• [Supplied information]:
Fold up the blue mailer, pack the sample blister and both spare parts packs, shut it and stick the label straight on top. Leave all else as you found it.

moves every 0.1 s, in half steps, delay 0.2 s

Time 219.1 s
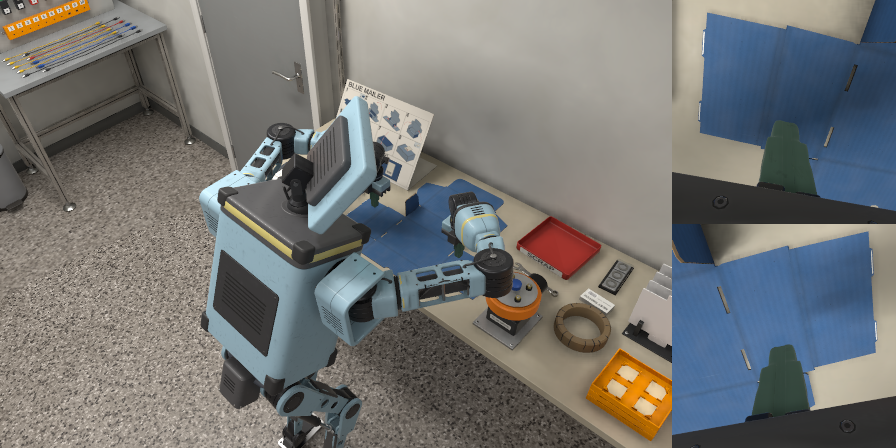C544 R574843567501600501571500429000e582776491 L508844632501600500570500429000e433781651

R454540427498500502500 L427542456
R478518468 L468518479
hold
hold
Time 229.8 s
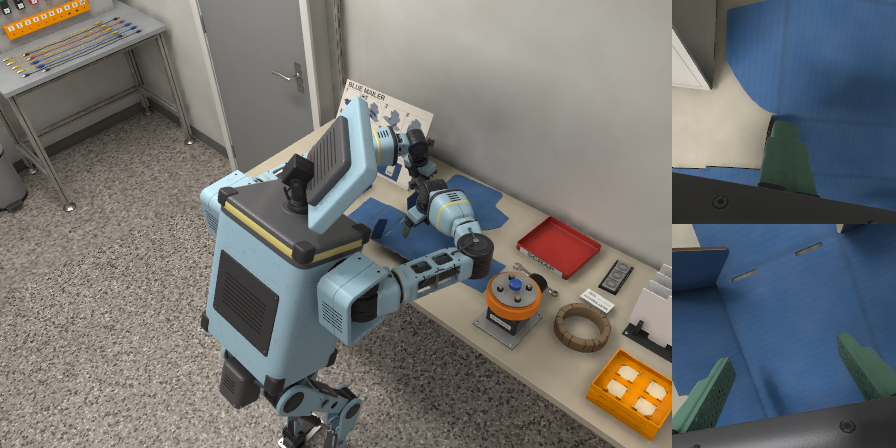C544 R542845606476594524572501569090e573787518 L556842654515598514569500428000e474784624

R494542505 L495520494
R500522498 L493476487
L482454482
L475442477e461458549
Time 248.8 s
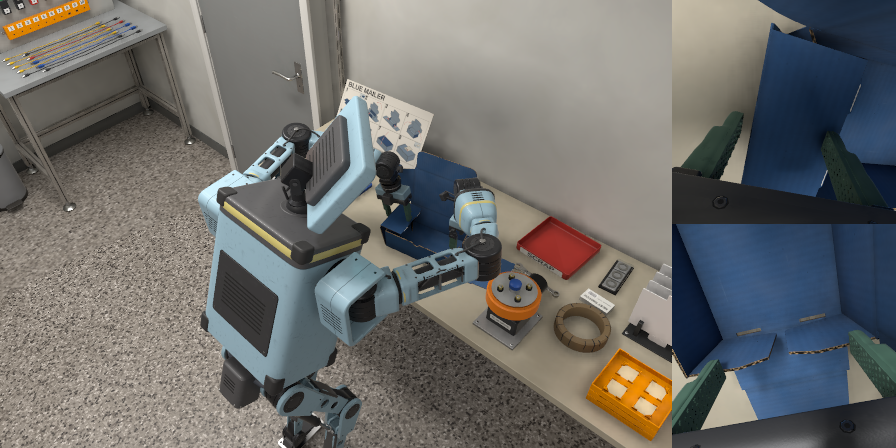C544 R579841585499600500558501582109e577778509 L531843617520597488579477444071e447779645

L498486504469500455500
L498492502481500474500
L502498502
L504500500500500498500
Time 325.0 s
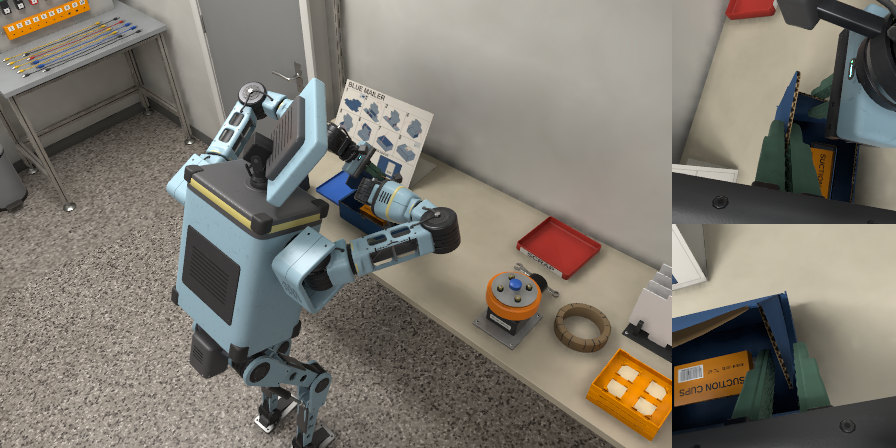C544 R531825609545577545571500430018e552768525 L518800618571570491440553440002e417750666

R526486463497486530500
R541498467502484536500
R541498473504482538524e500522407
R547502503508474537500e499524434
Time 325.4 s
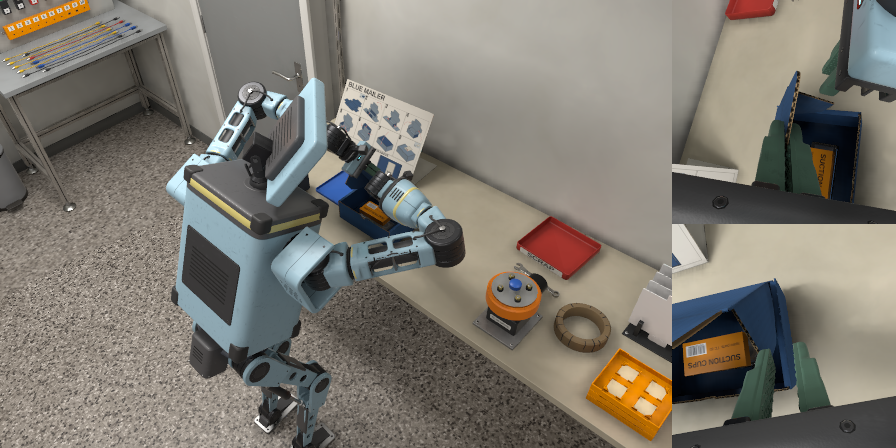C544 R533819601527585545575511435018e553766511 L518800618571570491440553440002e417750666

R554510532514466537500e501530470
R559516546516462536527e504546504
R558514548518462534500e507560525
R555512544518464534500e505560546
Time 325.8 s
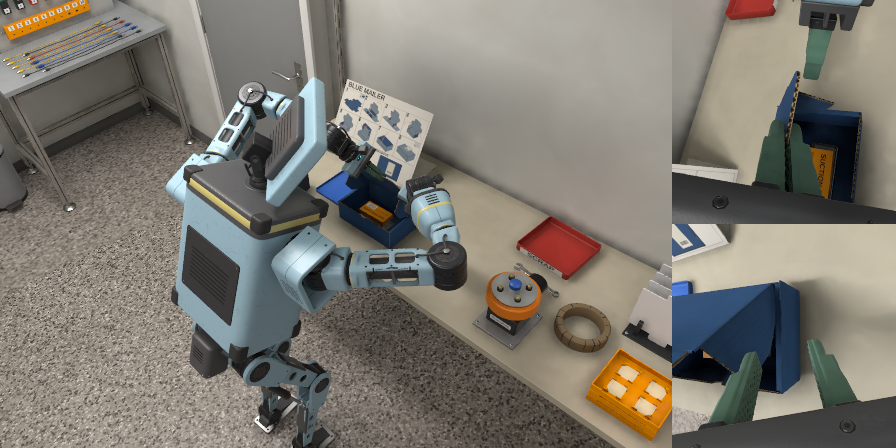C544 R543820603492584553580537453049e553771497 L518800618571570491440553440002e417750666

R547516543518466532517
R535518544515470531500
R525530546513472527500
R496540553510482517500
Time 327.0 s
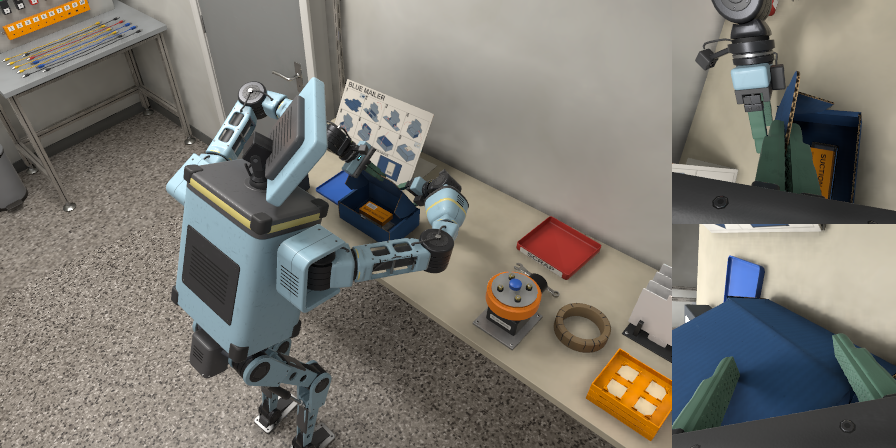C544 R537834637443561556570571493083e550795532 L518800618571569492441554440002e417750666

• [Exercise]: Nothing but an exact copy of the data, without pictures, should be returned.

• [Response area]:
Fold up the blue mailer, pack the sample blister and both spare parts packs, shut it and stick the label straight on top. Leave all else as you found it.

moves every 0.1 s, in half steps, delay 0.2 s

Time 219.1 s
C544 R574843567501600501571500429000e582776491 L508844632501600500570500429000e433781651

R454540427498500502500 L427542456
R478518468 L468518479
hold
hold
Time 229.8 s
C544 R542845606476594524572501569090e573787518 L556842654515598514569500428000e474784624

R494542505 L495520494
R500522498 L493476487
L482454482
L475442477e461458549
Time 248.8 s
C544 R579841585499600500558501582109e577778509 L531843617520597488579477444071e447779645

L498486504469500455500
L498492502481500474500
L502498502
L504500500500500498500
Time 325.0 s
C544 R531825609545577545571500430018e552768525 L518800618571570491440553440002e417750666

R526486463497486530500
R541498467502484536500
R541498473504482538524e500522407
R547502503508474537500e499524434
Time 325.4 s
C544 R533819601527585545575511435018e553766511 L518800618571570491440553440002e417750666

R554510532514466537500e501530470
R559516546516462536527e504546504
R558514548518462534500e507560525
R555512544518464534500e505560546
Time 325.8 s
C544 R543820603492584553580537453049e553771497 L518800618571570491440553440002e417750666

R547516543518466532517
R535518544515470531500
R525530546513472527500
R496540553510482517500
Time 327.0 s
C544 R537834637443561556570571493083e550795532 L518800618571569492441554440002e417750666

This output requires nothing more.